关键词: 燃煤火电, 煤灰渣, 墙材, 居民, 剂量

Abstract: Additional radiation dose to inhabitants living in buildings constructed with wall material containing coal ash were evaluated through the investigations on electricity generation of coal-fired power plants (CFPs), activity concentration of natural γ nuclides in coal ash, comprehensive utilization of coal ash in wall materials in China and the indoor radiation exposure scenarios during 1992—2010. The results showed that: the radiation dose for inhabitants living in these buildings increased with the addition of coal ash in main wall material, which was consistent with the reported data. In China, the total additional annual effective individual dose from wall material containing coal ash was 0.01-0.30 mSv/a higher than that from red bricks, with an average of 0.22 mSv/a; and the internal dose approached to 82%. The additional normalized collective dose during 1992—2010 was approximately (1.92×10³)-(5.85×10³) man·Sv/GWa. It was also found that the average contribution to the increase of indoor radon concentration from use of main wall material containing coal ash approached to 28%, with a range of 7%-38%. The results obtained in this study provided essential basic data for the utilization policy of coal ash and environmental radiological risk analysis for CFPs.

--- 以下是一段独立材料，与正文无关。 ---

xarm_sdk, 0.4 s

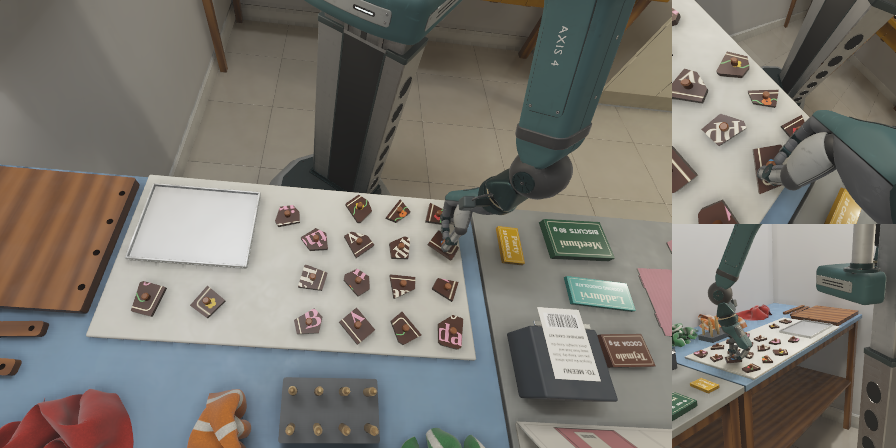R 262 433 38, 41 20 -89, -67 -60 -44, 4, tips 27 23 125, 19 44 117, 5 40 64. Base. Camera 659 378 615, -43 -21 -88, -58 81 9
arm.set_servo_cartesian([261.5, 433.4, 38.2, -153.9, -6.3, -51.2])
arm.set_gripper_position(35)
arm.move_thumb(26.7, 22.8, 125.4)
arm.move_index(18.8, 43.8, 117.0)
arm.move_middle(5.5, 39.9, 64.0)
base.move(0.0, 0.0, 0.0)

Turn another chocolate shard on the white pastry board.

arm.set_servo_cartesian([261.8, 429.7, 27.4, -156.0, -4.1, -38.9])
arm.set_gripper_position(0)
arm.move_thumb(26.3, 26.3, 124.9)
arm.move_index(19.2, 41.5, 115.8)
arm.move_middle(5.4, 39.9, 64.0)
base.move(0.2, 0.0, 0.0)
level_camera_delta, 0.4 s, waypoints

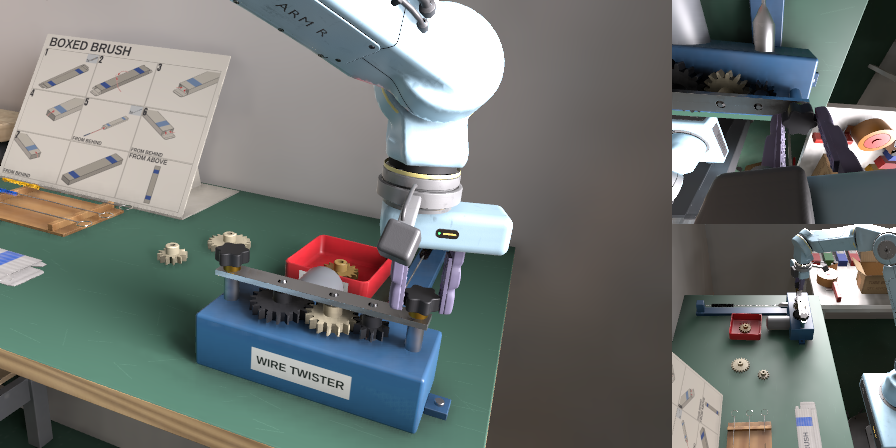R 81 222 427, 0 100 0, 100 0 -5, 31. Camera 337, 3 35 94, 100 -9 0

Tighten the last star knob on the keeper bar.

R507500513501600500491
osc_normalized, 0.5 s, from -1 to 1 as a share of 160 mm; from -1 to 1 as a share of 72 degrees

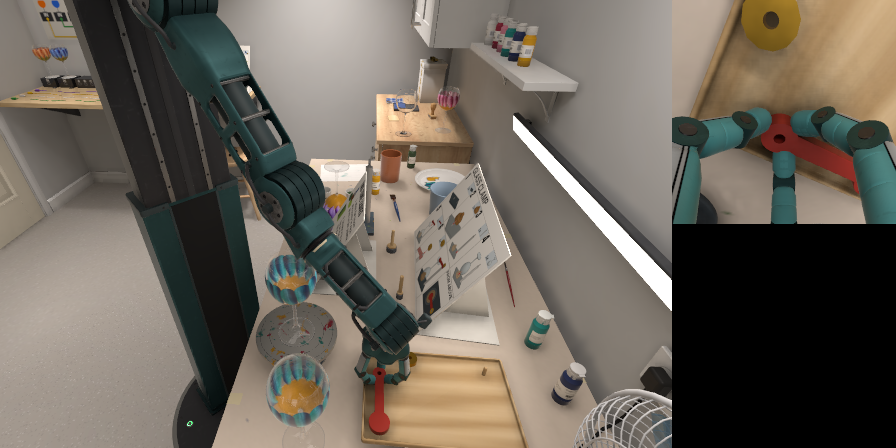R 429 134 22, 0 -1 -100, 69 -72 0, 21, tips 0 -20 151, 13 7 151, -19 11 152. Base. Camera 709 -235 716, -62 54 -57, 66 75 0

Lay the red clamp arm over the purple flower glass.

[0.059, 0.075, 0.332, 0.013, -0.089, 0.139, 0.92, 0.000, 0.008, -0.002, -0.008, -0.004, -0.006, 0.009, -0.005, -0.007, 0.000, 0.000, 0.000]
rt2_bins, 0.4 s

Key words: coal-fired power plant, coal ash, wall material, inhabitant, dose

中图分类号:

X822.7

宋卫杰, 陈凌, 潘自强, 郭金森, 刘哲. 中国燃煤火电煤灰渣在主体墙材中利用所致居民剂量估算[J]. 辐射防护, 2018, 38(4): 300-307.

SONG Weijie, CHEN Ling, PAN Ziqiang, GUO Jinsen, LIU Zhe. Assessment of radiation dose to inhabitants from coal ashin main wall material in China[J]. RADIATION PROTECTION, 2018, 38(4): 300-307.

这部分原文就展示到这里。